Starring John Kani, Jan Ellis, Vusi Kunene, David Lee, Liezel
van der Merwe, Mpho Lovinga, Marcel van Heerden.
Caution: Strong scenes of civil
violence; fleeting strong language; racist misuse of religion
depicted and debunked.
Final Solution weaves several stories
together against the backdrop of the last days of apartheid in South
Africa. And they are true. Gerrit Wolfaardt
was indeed a white supremacist who threw fuel on the fire of
violence and hatred until the efforts of some compassionate and
cautious heroes led him to a change of heart and mind.
And the reality of this recent history hits home
hard because of the filmmakers’ dedication
to details. A good deal of the film looks like it could be
documentary material filmed as riots, assassinations, terrorism, and
the ensuing grief and carnage rocked the dusty streets of South
Africa.
Director Christopher Krusen’s work highlights
just how people with hateful agendas take good ideas and warp them
to their own convenience, bending powerful words and language to
deceive and destroy.

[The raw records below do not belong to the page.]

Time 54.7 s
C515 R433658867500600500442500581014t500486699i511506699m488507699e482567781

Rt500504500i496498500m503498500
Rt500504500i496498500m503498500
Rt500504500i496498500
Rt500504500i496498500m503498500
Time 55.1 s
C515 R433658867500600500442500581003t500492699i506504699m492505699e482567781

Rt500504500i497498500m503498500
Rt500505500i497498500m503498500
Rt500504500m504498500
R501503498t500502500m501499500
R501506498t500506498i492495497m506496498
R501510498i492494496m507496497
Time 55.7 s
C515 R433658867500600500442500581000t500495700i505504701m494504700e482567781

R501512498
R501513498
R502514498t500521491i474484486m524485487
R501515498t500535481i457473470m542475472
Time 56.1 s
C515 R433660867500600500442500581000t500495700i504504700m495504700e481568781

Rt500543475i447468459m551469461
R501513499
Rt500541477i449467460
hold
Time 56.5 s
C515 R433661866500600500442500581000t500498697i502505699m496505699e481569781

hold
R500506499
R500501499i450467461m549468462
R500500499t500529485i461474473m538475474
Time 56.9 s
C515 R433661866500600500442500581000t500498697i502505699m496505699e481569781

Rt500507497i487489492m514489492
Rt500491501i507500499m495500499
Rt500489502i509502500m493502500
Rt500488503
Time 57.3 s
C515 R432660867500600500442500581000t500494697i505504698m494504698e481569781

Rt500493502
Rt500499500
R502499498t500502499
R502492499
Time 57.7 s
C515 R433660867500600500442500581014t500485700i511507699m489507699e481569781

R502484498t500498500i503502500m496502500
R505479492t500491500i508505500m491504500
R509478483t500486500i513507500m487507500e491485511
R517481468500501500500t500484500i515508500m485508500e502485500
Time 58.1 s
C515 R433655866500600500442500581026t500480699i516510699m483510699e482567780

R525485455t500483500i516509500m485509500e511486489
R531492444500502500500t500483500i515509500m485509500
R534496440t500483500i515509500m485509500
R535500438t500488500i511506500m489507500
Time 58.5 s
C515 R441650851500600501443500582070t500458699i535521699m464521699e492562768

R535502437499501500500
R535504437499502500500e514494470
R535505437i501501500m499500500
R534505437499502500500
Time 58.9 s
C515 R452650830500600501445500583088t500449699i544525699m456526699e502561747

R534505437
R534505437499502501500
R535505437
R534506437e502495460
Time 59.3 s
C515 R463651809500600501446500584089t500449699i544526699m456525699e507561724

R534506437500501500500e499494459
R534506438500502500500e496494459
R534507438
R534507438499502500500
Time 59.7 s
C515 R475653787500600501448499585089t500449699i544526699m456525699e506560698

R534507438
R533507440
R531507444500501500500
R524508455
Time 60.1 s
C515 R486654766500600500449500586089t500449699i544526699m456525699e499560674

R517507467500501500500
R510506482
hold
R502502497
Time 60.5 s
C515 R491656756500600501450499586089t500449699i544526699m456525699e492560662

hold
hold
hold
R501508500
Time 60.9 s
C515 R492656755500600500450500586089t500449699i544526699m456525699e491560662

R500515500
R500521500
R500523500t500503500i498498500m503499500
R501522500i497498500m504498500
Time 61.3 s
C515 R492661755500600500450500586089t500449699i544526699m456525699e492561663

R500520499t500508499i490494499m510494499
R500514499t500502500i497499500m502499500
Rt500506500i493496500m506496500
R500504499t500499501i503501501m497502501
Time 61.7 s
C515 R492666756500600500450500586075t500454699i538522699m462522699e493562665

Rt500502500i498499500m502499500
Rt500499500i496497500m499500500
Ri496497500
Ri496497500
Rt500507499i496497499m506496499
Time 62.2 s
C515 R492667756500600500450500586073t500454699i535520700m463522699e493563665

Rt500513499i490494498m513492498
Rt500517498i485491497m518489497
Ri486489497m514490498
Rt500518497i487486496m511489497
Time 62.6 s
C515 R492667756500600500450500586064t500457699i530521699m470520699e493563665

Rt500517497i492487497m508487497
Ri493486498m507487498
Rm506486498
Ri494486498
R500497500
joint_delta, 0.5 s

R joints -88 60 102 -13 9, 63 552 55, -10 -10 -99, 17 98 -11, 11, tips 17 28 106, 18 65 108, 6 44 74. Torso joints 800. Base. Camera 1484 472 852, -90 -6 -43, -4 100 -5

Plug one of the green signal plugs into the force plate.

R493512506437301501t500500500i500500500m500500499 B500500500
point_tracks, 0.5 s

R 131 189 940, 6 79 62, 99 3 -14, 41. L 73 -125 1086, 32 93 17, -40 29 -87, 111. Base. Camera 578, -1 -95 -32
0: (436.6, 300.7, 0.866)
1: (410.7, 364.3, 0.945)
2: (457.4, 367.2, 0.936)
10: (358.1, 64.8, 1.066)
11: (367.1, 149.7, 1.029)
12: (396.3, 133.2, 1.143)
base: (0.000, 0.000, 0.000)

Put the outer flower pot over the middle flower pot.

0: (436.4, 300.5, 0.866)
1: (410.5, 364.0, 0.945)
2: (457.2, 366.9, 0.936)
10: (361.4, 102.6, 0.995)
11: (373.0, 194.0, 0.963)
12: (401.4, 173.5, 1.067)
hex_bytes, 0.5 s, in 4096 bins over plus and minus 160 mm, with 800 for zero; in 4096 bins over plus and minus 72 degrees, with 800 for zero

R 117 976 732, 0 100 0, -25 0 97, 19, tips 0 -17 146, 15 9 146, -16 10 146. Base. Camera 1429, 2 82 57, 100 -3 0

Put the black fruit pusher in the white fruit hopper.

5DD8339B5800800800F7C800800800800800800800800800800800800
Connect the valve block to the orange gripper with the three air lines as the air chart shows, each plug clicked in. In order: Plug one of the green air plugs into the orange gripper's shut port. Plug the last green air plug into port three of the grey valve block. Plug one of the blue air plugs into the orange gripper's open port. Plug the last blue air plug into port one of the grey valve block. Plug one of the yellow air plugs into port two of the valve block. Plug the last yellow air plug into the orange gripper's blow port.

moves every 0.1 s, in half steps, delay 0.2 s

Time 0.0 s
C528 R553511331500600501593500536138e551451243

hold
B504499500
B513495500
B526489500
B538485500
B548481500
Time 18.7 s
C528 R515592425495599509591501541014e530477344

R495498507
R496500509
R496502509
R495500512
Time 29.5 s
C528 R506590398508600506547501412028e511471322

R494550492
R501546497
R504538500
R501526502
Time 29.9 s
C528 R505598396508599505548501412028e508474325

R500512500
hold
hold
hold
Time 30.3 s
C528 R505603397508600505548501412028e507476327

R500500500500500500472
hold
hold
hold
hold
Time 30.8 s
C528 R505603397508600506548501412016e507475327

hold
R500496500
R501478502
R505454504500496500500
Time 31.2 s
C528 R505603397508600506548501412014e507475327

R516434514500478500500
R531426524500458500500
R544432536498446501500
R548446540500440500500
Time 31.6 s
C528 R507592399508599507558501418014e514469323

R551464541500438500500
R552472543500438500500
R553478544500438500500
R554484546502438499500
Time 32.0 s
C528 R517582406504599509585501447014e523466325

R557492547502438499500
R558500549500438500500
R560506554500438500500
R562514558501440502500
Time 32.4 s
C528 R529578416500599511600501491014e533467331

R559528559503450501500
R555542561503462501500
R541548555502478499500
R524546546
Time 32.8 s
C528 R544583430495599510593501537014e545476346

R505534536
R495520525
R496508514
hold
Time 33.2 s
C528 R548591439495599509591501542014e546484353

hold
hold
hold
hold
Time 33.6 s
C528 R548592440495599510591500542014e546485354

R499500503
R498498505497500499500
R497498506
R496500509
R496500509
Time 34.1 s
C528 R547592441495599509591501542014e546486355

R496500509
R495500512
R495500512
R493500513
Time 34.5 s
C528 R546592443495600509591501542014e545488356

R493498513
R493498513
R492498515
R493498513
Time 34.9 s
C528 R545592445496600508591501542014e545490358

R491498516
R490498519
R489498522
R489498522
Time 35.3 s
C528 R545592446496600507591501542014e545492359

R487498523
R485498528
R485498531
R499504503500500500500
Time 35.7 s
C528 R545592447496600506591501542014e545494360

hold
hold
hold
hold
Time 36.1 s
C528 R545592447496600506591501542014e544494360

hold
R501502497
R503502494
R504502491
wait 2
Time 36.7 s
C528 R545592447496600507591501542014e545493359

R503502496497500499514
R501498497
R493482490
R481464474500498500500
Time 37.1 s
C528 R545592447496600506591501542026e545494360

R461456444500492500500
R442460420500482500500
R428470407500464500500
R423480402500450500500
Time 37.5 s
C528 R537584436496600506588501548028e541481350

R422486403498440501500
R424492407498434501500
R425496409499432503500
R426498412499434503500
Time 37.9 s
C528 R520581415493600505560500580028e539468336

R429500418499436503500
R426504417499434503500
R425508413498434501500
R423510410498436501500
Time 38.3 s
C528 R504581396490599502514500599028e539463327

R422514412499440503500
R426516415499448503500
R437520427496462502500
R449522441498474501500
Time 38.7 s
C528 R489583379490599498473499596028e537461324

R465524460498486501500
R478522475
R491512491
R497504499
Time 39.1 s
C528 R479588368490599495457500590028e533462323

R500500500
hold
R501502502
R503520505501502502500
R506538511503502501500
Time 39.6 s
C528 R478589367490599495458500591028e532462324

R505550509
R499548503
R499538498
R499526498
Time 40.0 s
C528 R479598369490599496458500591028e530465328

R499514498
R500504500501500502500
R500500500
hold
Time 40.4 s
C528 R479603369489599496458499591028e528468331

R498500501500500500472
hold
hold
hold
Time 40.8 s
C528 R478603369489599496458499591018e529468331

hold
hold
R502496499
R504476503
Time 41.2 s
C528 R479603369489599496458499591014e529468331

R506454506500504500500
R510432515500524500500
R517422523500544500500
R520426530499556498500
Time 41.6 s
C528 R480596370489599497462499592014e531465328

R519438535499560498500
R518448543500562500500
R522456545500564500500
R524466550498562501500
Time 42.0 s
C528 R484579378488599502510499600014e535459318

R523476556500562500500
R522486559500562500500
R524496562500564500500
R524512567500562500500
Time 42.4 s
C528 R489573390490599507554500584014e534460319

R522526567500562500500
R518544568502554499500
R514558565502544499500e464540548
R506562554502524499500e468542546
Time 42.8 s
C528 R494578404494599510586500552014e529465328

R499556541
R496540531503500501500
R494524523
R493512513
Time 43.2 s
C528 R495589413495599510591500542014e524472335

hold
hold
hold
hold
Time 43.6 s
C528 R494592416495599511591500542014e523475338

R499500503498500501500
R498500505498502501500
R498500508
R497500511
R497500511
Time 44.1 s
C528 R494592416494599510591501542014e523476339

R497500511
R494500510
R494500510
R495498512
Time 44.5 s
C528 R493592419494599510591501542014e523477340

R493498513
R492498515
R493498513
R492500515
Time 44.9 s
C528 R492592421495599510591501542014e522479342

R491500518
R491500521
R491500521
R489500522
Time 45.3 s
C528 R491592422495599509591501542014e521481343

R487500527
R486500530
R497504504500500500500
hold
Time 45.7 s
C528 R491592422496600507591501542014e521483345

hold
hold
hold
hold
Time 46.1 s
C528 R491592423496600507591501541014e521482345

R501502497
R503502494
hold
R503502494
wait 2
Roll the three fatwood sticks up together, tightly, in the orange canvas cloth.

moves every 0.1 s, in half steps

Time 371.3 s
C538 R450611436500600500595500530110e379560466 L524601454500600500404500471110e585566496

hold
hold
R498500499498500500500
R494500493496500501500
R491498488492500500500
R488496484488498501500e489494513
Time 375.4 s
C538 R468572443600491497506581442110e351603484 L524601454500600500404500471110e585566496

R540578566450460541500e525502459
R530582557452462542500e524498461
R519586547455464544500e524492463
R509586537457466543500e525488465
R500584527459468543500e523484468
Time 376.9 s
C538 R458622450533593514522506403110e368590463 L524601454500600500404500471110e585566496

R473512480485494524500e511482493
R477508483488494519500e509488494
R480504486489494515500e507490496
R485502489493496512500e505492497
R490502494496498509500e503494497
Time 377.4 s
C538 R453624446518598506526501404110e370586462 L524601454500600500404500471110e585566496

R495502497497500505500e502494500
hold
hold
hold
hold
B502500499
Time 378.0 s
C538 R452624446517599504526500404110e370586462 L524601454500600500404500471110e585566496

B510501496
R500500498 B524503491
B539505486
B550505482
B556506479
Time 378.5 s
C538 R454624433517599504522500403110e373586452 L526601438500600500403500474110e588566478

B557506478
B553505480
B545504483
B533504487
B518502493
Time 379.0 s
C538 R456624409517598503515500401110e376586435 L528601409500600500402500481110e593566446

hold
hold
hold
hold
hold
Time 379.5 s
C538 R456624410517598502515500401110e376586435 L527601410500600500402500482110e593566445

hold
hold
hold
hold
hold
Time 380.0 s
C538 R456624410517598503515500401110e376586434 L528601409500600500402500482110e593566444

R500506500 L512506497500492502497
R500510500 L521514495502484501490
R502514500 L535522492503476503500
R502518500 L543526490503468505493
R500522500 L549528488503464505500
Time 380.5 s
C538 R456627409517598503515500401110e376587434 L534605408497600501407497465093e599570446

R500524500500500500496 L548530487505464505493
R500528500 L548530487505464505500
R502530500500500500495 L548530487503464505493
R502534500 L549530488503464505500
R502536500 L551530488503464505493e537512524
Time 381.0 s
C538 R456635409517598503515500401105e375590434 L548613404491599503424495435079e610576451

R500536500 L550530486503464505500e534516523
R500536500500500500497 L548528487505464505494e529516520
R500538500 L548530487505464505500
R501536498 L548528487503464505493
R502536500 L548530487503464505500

We see Wolfaardt being handed books like
Mein Kampf while he ignores others like Cry, the Beloved
Country. He comes to believe that black Africans have no souls,
and that it pleases God for white people to wipe them out. (The
“final solution” of the title refers to Wolfaardt’s strategy for
genocide.) Fear keeps him from looking around much—he doesn’t want
to find out that he’s wrong. Scripture verses yanked from their
context, divorced from any discussion of Jesus’ ministry and the
Apostles’ mission to all people, operate as senseless slogans, their
meanings misunderstood and perverted.
The film also turns an unflinching eye at the
violence dealt out by white supremacists on the black African
inhabitants of these neighborhoods, just as it gives us an
excruciating look at what happens when they oppressed rise up
against their aggressors. Where most cinema conspires to get its
audience cheering at acts of vengeance, this action comes across as
similarly horrifying.
It is also affecting to see what counteracts
hateful attitudes. I was afraid that the answer was going to be
“true love”… that all it would take was a woman. And the story as it
is told here does come close to that. If this were not a true story,
the fact that his romantic interest is a compassionate teacher of
South African children would seem like an unlikely contrivance.
But Celeste (Liezel
van der Merwe) serves more as a trickster than
a seductress. She knows she has his attention and his heart,
and she is clear-eyed enough to know that the answer is not to treat
him with equal and opposite aggression. Instead she treats him as a
human being of deep conviction, and decides to lure him toward
experiences that will allow him to come to the right conclusions on
his own. What a refreshingly intelligent change of pace from the
usual Teach Them Racists a Lesson story!
Wolfaardt begins to second guess his education in
hate when he begins to spend time with the South Africans and finds
his affections and respect altered by the experience. The more he
actually sees them living their lives, the more he
interacts with them, the harder it is to write them off as
lesser beings, as proper targets for an assassin’s rifle.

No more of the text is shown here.